Io Capitano, il toccante viaggio di Garrone
A Parma è stato accolto da una standing ovation, mille selfie e un record di spettatori che per l'Astra sarà difficile battere; perché «Io Capitano» ti conquista così: con empatia e umanità.
E' un viaggio in soggettiva che parla attraverso gli occhi dei suoi protagonisti, che - nel controcampo della Storia - ribalta il punto di vista e va alle radici di quel percorso, alle origini di quello strappo, tra il senso di colpa e quel sogno d'adolescenti che si crede avventura e invece è odissea. Eppure, in quella barca carica di anime in mezzo al Mediterraneo, dove al timone c'è un ragazzino che nemmeno sa nuotare, alla fine ci saliamo tutti: insieme alla paura e alla speranza di chi grida «Italie!», stiviamo i nostri pregiudizi, la nostra precarietà, la comprensione incerta per l'altro che credevamo di avere perso.

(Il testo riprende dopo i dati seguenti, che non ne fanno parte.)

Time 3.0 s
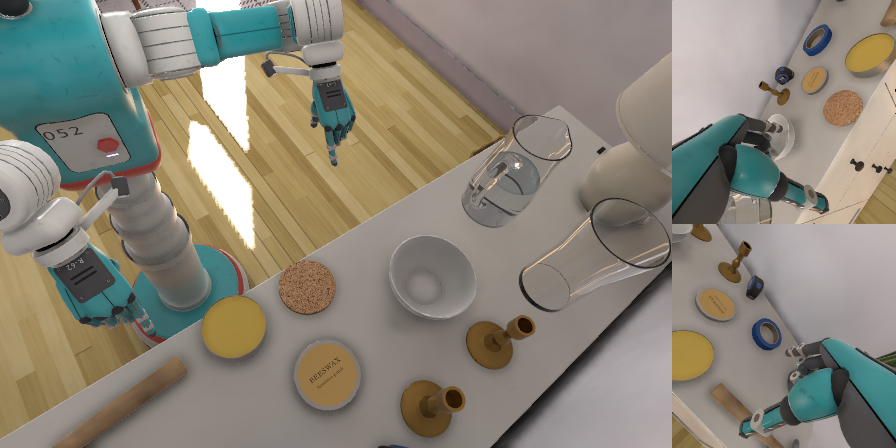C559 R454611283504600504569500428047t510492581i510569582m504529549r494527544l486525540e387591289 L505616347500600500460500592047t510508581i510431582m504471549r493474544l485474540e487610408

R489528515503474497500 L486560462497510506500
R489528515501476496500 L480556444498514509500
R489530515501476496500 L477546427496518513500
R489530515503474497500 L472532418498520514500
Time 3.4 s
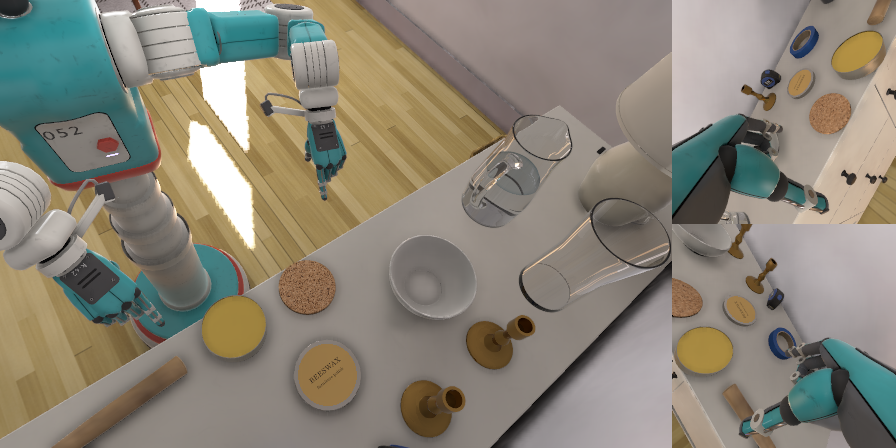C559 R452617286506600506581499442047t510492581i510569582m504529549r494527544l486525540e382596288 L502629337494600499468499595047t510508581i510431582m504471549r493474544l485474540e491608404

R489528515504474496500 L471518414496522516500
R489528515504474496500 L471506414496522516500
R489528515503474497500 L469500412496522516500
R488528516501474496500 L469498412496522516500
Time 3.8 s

Ha la forza e lo sguardo incontaminato della giovinezza, «Io Capitano» di Matteo Garrone, i campi lunghi del racconto epico, l'angolazione inedita e la potenza metaforica dell'archetipo: un drammatico romanzo di formazione dal respiro ampio, un itinerario (dentro e fuori di sé) che lascia feriti ma vivi, stremati ma non domi. Si parte ragazzi, si arriva uomini: e se la fine è nota - quella che quotidianamente rimbalza sui telegiornali -, all'autore giustamente non interessa. Ci sarà, altrove, un dopo: ma c'è stato un prima e un durante.
E' su quello che si concentra il film sincero e profondo di Garrone, Leone d'argento per la regia all'ultima Mostra del Cinema: la storia di Seydou e Moussa (i deb Seydou Sarr, premio Mastroianni a Venezia per il miglior attore emergente, e Moustapha Fall, bravissimi), sedicenni senegalesi che partono per l'Europa di nascosto dai genitori: affronteranno prove terribili e saranno anche separati prima di riuscire a salpare dalla Libia, in direzione della Sicilia.
Il deserto, le torture, il terrore: mentre la chitarra elettrica dilata le sue note, il regista di «Dogman» dimostra sguardo largo nell'immergersi nell'attualità senza però trascurare o dimenticare la poesia, camminando senza romperle sulle uova della realtà, ma restando d'altro canto ancorato (uno dei suoi temi cardine, dal «Racconto dei racconti» a «Reality», passando ovviamente per «Pinocchio») alla fiaba.
Ne esce un film toccante, un'epopea cinematografica di caratura internazionale che ha però qualcosa di molto italiano: il cuore.